161 Kilómetros... Hacía tres años antes del cierre que se habían electrificado los pasos a niveles. Hubiera bastado quizá una módica inversión para reformar la vía y no privar de esta manera de un servicio tan necesario para el desarrollo de la zona, y más que de la zona, del país. Los que no somos políticos entendemos poco de ciertas decisiones, pero lo cierto es que medidas como la referente ayudaban a la configuración de los Reinos de Taifa en los que pronto se configuró esta maltratada nación a la que llamamos España.
Soy hijo de ferroviario, nieto de ferroviario y biznieto de ferroviario, y, hoy en día, mi hermano perpetúa la tradición de la familia. Si digo esto es para resaltar que mi interés por el ferrocarril es incuestionable.
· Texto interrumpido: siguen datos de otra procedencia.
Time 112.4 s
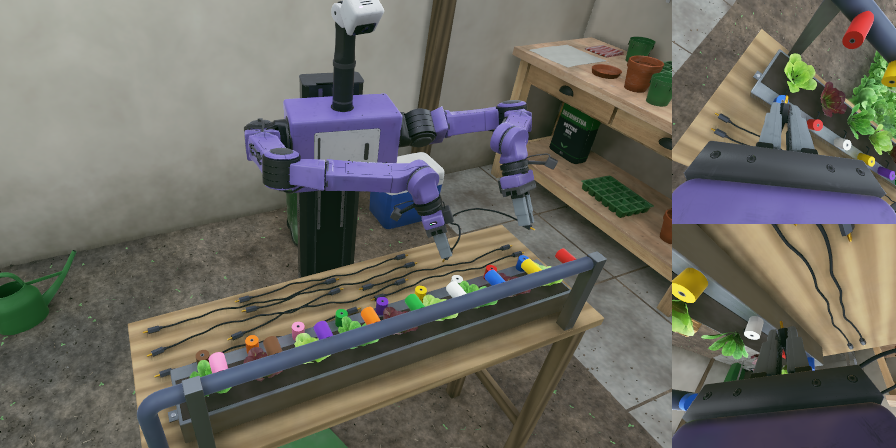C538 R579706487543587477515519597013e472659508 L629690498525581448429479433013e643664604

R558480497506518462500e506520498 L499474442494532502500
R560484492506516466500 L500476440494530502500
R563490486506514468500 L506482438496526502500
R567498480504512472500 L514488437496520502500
En mis retinas de niño tengo grabada la figura de mi padre como un dios de carbón y fuego subido a la máquina; viajé en vagones cuyos asientos eran de tablas —aquellos tercera de la época— y me peleé muchas veces con mi hermano por coger el asiento de la ventanilla; en los túneles me entró carbonilla en los ojos y tengo el recuerdo de viajes casi épicos que, en realidad, cubrían distancias muy cortas. Viajaba la familia con innumerables bártulos, a los que se les adosaba por necesidad una vieja mimbrera, atada con renegrida correa, lugar donde tomaba plaza Rasputín, nuestro gato. Era otro modo de vida, otro techo a conseguir, otras aspiraciones... El mundo estaba configurado de forma diferente.
El padre del servidor arriba, en la máquina.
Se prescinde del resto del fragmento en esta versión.